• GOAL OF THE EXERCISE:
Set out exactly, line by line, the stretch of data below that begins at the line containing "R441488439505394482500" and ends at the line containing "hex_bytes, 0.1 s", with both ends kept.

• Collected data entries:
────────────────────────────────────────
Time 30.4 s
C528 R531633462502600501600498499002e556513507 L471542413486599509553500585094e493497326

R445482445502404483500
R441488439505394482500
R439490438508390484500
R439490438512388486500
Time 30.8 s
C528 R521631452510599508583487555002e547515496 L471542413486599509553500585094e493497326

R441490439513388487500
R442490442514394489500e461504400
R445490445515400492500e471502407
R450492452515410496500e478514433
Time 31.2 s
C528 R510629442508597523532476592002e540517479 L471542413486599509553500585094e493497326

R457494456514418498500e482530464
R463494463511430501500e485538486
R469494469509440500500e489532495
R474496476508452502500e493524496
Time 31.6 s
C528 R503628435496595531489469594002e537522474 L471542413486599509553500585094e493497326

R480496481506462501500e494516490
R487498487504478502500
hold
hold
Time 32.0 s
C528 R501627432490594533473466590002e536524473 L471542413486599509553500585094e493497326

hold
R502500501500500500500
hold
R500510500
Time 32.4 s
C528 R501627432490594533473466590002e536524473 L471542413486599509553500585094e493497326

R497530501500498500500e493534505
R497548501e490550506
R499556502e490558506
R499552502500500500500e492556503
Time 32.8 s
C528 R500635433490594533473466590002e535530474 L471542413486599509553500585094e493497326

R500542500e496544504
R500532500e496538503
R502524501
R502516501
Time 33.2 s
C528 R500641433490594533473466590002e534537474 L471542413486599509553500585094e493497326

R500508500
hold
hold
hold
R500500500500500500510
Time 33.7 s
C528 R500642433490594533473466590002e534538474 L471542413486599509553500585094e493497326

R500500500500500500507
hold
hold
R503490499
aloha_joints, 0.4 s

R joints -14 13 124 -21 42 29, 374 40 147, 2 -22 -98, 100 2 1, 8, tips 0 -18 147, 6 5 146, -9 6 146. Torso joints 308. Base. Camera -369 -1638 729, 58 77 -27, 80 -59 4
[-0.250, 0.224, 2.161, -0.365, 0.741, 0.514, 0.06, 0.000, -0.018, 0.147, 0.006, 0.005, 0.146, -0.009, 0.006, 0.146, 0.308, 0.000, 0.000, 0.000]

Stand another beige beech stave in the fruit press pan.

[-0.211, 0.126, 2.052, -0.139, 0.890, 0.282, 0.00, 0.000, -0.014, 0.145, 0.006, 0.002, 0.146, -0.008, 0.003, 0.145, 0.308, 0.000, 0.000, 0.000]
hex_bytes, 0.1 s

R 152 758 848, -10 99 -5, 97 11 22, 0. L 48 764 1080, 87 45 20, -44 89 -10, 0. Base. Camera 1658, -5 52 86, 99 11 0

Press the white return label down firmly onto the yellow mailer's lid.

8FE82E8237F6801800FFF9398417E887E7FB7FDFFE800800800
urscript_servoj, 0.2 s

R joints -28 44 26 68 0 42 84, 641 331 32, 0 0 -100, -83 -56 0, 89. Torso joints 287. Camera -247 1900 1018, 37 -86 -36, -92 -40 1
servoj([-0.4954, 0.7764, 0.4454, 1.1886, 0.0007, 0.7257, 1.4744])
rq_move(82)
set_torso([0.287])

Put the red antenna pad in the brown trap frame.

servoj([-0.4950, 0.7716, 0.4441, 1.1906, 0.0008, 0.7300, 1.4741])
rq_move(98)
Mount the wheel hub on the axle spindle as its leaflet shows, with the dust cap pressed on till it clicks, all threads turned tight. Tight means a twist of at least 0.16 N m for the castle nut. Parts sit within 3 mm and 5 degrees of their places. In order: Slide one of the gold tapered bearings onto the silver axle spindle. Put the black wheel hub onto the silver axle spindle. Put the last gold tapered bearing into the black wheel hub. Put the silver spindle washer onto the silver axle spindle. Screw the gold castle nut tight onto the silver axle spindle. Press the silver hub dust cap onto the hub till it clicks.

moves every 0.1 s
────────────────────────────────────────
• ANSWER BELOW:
R441488439505394482500
R439490438508390484500
R439490438512388486500
Time 30.8 s
C528 R521631452510599508583487555002e547515496 L471542413486599509553500585094e493497326

R441490439513388487500
R442490442514394489500e461504400
R445490445515400492500e471502407
R450492452515410496500e478514433
Time 31.2 s
C528 R510629442508597523532476592002e540517479 L471542413486599509553500585094e493497326

R457494456514418498500e482530464
R463494463511430501500e485538486
R469494469509440500500e489532495
R474496476508452502500e493524496
Time 31.6 s
C528 R503628435496595531489469594002e537522474 L471542413486599509553500585094e493497326

R480496481506462501500e494516490
R487498487504478502500
hold
hold
Time 32.0 s
C528 R501627432490594533473466590002e536524473 L471542413486599509553500585094e493497326

hold
R502500501500500500500
hold
R500510500
Time 32.4 s
C528 R501627432490594533473466590002e536524473 L471542413486599509553500585094e493497326

R497530501500498500500e493534505
R497548501e490550506
R499556502e490558506
R499552502500500500500e492556503
Time 32.8 s
C528 R500635433490594533473466590002e535530474 L471542413486599509553500585094e493497326

R500542500e496544504
R500532500e496538503
R502524501
R502516501
Time 33.2 s
C528 R500641433490594533473466590002e534537474 L471542413486599509553500585094e493497326

R500508500
hold
hold
hold
R500500500500500500510
Time 33.7 s
C528 R500642433490594533473466590002e534538474 L471542413486599509553500585094e493497326

R500500500500500500507
hold
hold
R503490499
aloha_joints, 0.4 s

R joints -14 13 124 -21 42 29, 374 40 147, 2 -22 -98, 100 2 1, 8, tips 0 -18 147, 6 5 146, -9 6 146. Torso joints 308. Base. Camera -369 -1638 729, 58 77 -27, 80 -59 4
[-0.250, 0.224, 2.161, -0.365, 0.741, 0.514, 0.06, 0.000, -0.018, 0.147, 0.006, 0.005, 0.146, -0.009, 0.006, 0.146, 0.308, 0.000, 0.000, 0.000]

Stand another beige beech stave in the fruit press pan.

[-0.211, 0.126, 2.052, -0.139, 0.890, 0.282, 0.00, 0.000, -0.014, 0.145, 0.006, 0.002, 0.146, -0.008, 0.003, 0.145, 0.308, 0.000, 0.000, 0.000]
hex_bytes, 0.1 s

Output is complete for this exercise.